Dopo il sapore dolce dei grandi trionfi per Basleta arrivarono così le sofferenze e le amarezze insanabili. Nel 1970 fa parte della spedizione per i Mondiali del Messico, due anni dopo il trionfo all’Europeo contro la Jugoslavia di Dzajiç. Poi Anastasi viene colpito da appendicite acuta e deve rientrare in Italia. Valcareggi inspiegabilmente di punte in sostituzione di Pietruzzu ne fa arrivare due: Boninsegna e Prati portando a 23 il numero dei convocati. Bisognava tagliarne uno: Messico fa rima con nuvole, cantava Jannacci, e per Lodetti sono nerissime. La scelta cade su di lui come un fulmine, si ritrova in men che non si dica su un volo che dalle Terre temperate lo riporta in Italia, incredulo e furibondo.

Dentro di sé, e forse anche a voce alta, accusò Rivera di non averlo difeso dinanzi allo staff tecnico. Il dolore per lo smacco non lo ha mai abbandonato. Ma il peggio doveva ancora venire: al Milan il presidente Carraro si era innamorato di Romeo Benetti, che giocava nella Samp. Durante le ferie, e col magone messicano ancora alto, Lodetti riceve una telefonata da Milano, è la segretaria del Milan che gli comunica il trasferimento a Genova sponda blucerchiata: Romeo Benetti fa il percorso contrario e sbarca a Milanello. Per Lodetti, liquidato cinicamente, la botta è fortissima, è di fatto l’addio al grande calcio e se la prende di nuovo con Rivera che accusa di non aver impedito la cessione bloccando Carraro. Giocherà nella Samp da capitano fino al 1974, poi il passaggio al Foggia in serie B, quindi al Novara nel 1976. L’anno successivo il ritiro.

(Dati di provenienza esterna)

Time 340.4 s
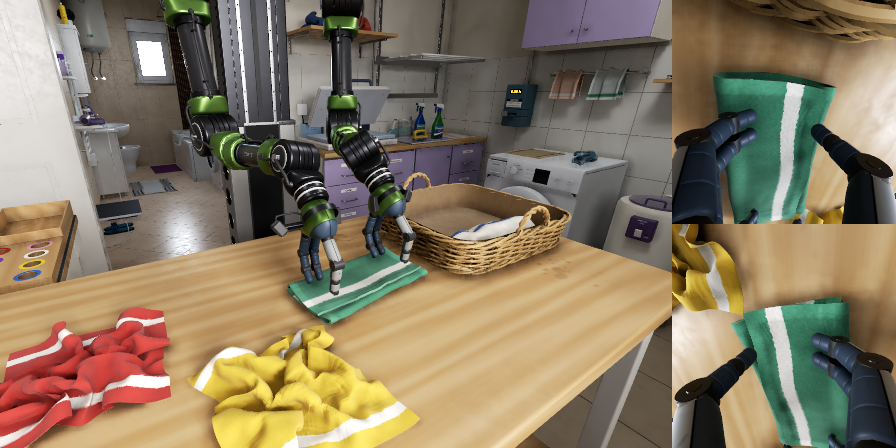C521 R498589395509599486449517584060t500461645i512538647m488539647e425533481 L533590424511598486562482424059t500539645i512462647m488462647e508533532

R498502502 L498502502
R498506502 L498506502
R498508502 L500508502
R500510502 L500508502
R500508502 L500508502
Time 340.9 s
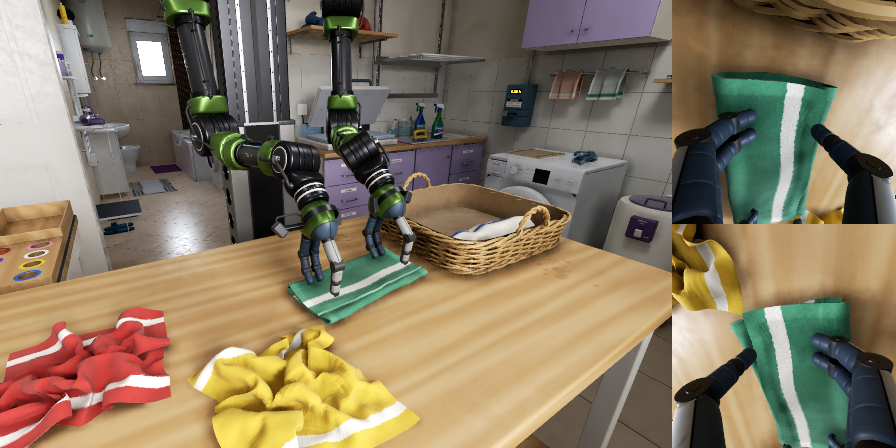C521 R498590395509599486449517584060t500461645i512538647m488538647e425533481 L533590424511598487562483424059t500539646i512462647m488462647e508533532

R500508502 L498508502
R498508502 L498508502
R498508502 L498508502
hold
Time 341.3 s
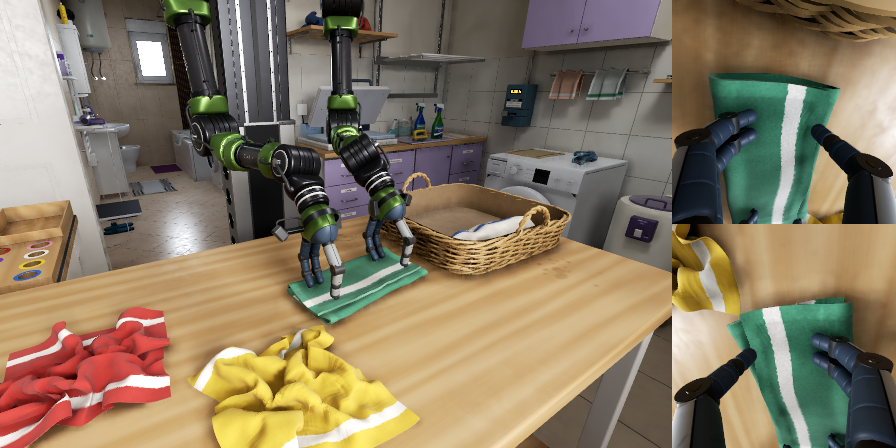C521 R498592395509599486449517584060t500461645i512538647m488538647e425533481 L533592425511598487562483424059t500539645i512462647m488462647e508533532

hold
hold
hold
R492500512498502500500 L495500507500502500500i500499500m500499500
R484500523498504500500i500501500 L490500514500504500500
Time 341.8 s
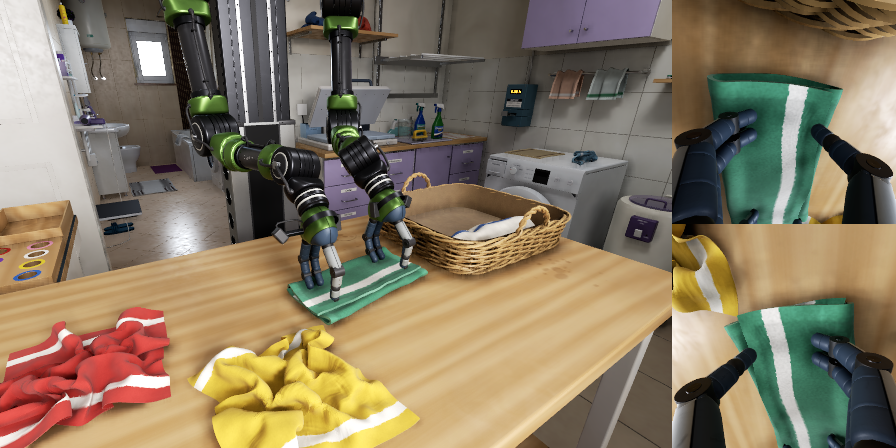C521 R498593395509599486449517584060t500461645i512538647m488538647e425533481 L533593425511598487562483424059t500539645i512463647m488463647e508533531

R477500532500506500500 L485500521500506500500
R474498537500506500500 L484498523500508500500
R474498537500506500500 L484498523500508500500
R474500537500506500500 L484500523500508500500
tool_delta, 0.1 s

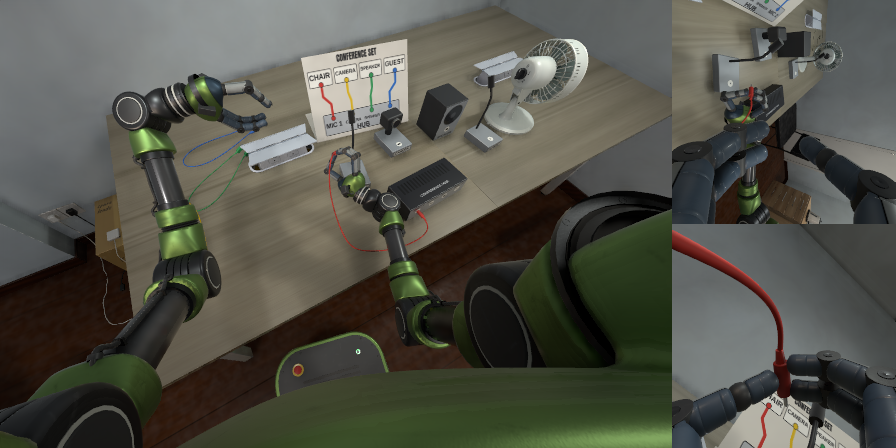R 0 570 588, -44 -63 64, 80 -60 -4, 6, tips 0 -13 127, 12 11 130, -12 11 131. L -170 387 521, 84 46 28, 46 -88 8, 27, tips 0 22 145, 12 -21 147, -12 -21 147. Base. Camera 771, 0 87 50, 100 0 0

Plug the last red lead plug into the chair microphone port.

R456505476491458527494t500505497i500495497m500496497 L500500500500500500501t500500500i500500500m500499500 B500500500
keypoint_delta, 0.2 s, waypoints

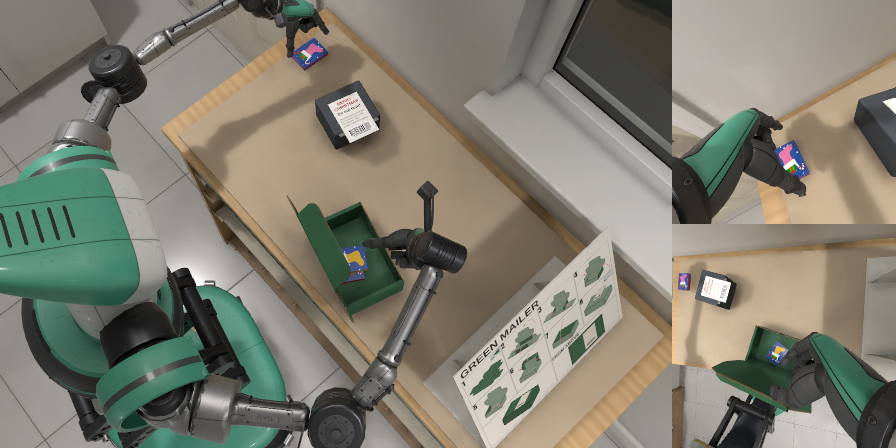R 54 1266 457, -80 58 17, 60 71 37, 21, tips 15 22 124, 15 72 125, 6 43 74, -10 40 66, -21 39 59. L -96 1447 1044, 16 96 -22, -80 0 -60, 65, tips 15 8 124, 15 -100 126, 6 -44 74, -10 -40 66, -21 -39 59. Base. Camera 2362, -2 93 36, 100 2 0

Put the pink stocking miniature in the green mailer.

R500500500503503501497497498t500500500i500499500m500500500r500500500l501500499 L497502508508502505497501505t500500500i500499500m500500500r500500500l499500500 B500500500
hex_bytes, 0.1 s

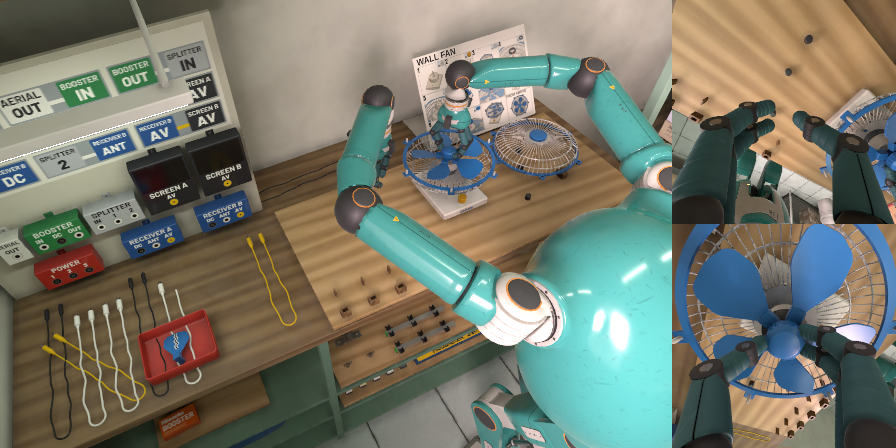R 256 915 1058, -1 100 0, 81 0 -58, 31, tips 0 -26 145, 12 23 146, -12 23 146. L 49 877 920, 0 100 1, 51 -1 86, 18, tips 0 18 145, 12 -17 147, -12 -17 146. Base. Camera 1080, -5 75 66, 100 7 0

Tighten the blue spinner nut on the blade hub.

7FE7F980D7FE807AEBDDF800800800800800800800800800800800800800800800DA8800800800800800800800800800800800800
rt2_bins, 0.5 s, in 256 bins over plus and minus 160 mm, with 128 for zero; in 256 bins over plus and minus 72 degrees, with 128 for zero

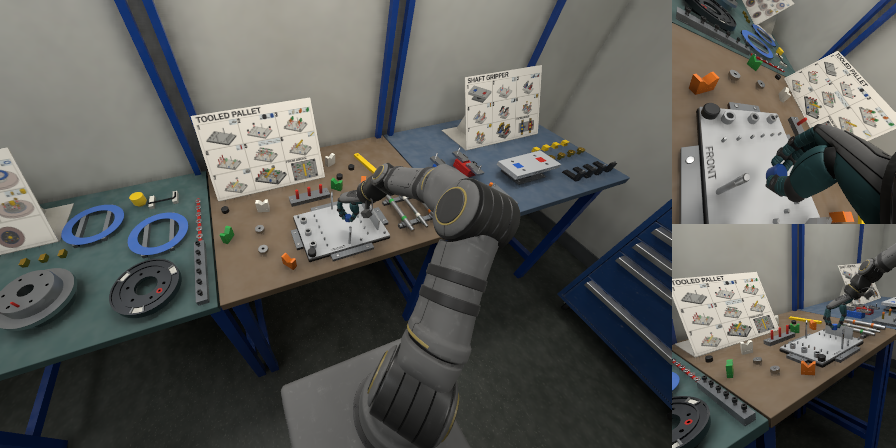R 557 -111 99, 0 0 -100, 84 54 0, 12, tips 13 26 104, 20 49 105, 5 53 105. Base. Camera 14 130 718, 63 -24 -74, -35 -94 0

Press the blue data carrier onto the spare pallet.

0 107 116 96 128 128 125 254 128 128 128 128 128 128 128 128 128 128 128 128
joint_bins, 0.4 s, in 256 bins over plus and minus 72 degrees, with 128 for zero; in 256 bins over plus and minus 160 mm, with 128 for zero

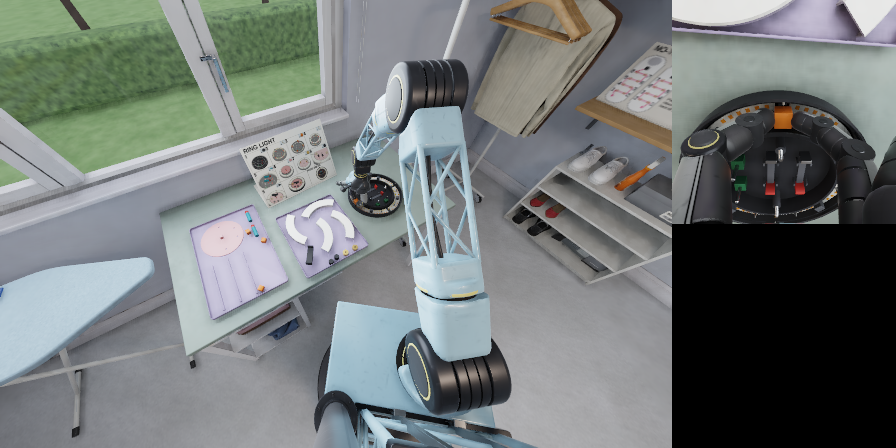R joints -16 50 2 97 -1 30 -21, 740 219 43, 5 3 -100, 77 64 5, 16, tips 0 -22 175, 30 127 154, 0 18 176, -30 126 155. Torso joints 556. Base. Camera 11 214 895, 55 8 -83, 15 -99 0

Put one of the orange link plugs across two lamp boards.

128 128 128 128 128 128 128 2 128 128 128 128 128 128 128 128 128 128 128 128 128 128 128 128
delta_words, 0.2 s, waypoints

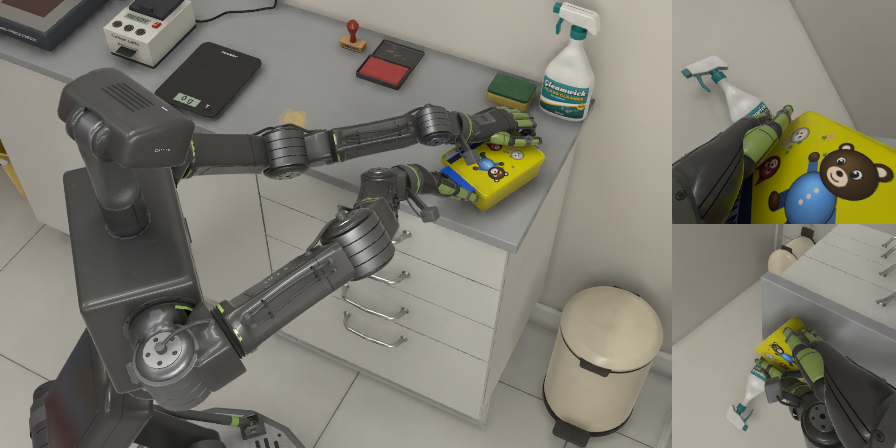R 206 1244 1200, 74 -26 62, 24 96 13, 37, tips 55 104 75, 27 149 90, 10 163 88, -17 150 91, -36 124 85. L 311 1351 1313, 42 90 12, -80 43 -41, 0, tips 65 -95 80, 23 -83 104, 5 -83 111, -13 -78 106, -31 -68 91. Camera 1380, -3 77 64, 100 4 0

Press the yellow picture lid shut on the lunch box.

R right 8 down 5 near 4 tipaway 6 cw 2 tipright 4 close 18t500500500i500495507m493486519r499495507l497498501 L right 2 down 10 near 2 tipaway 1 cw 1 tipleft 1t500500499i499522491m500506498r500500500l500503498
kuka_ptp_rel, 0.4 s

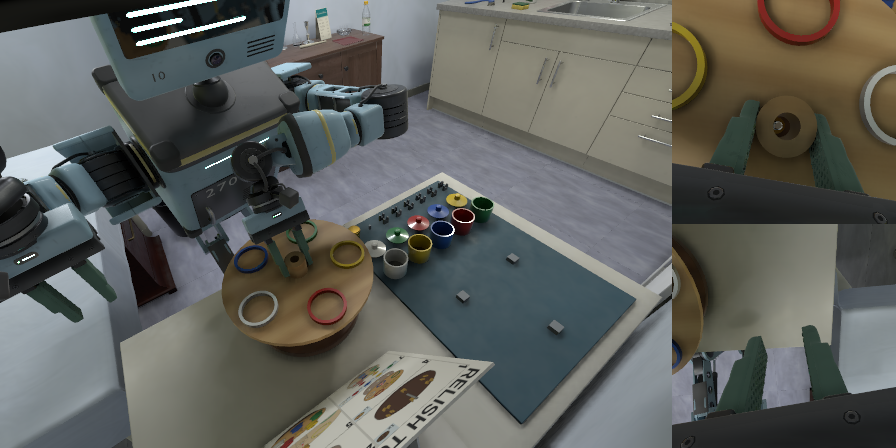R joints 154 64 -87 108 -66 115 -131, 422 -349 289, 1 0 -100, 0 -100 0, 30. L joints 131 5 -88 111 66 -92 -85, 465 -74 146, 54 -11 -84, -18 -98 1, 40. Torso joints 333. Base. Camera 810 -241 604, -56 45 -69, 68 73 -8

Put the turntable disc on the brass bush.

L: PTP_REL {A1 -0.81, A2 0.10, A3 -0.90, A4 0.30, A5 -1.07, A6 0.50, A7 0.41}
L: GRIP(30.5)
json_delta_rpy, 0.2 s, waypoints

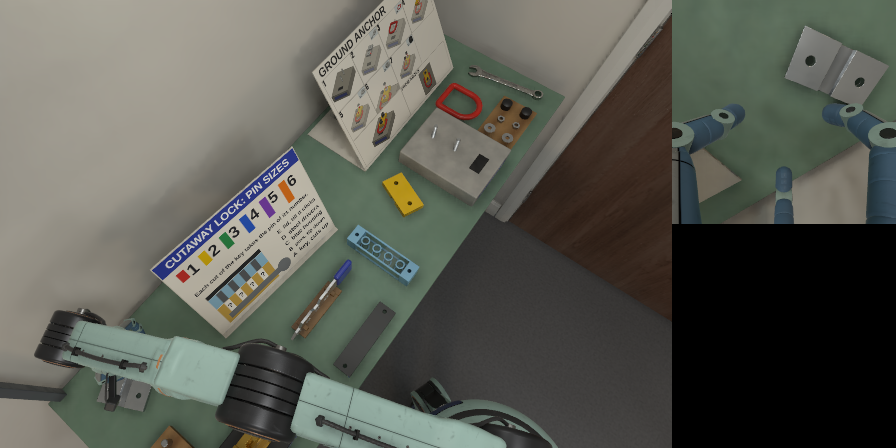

A Genova aveva preso il patentino per allenare le giovanili. Prende il telefono e chiama fiducioso Rivera, allora vicepresidente del Milan, proponendosi per allenare i ragazzini. Il Prence Mandrogno (come sempre Brera denominava Rivera per le sue origini alessandrine) gli dice freddamente che al momento non ci sono possibilità. Mesi dopo Lodetti verrà a sapere che il Diavolo gli ha preferito un altro. È la pietra tombale sul rapporto con Rivera, con cui tornerà a parlare solo molti anni dopo a Bologna in occasione di una cerimonia in ricordo di Giacomino Bulgarelli.

Intervistato da Gianni Mura spiegò: “Sa perché mi spiace che non mi abbia chiamato? Perché sarei stato un bravissimo allenatore, con una vocazione nata all’oratorio. E per primo allenamento avrei convocato la squadra alle 7 di mattina, in una stazione affollata di metrò, e gli avrei detto: questi qui fanno i sacrifici, non voi”.

Si possono attaccare le scarpette al chiodo ma il demone del calcio non ti molla. E così Lodetti a 40 anni si infila in una partitella di ragazzi al Parco Trenno a Milano. Faceva footing nel verde quando vide correre i giovanotti dietro al pallone. Si presenta al portiere e chiede di giocare. Lo guarda stupito: “Ma non vede che siamo tutti giovani?” Lui insiste, siete in 10 e perdete 4-1, risponde. Scettici, lo fanno entrare.

La partita finisce 4-4 e lui “se la cava”. Quando gli chiedono come si chiama risponde: “Ceramica, mi chiamo Ceramica”, il nome che era scritto sulla sua giacca a vento, non gli andava di far la parte della vecchia gloria e darsi arie. Diventa un punto fermo della squadra. Anni dopo un vecchietto in bici lo inquadra, lo riconosce e rivela il segreto urbi et orbi. Il colpo di scena non lo allontana dal suo appuntamento con la squadra, giocherà al parco fino al 2007. Poi parlerà di calcio come opinionista in tv.

Ciao Ceramica, mediano dal calco antico precursore del centrocampista contemporaneo.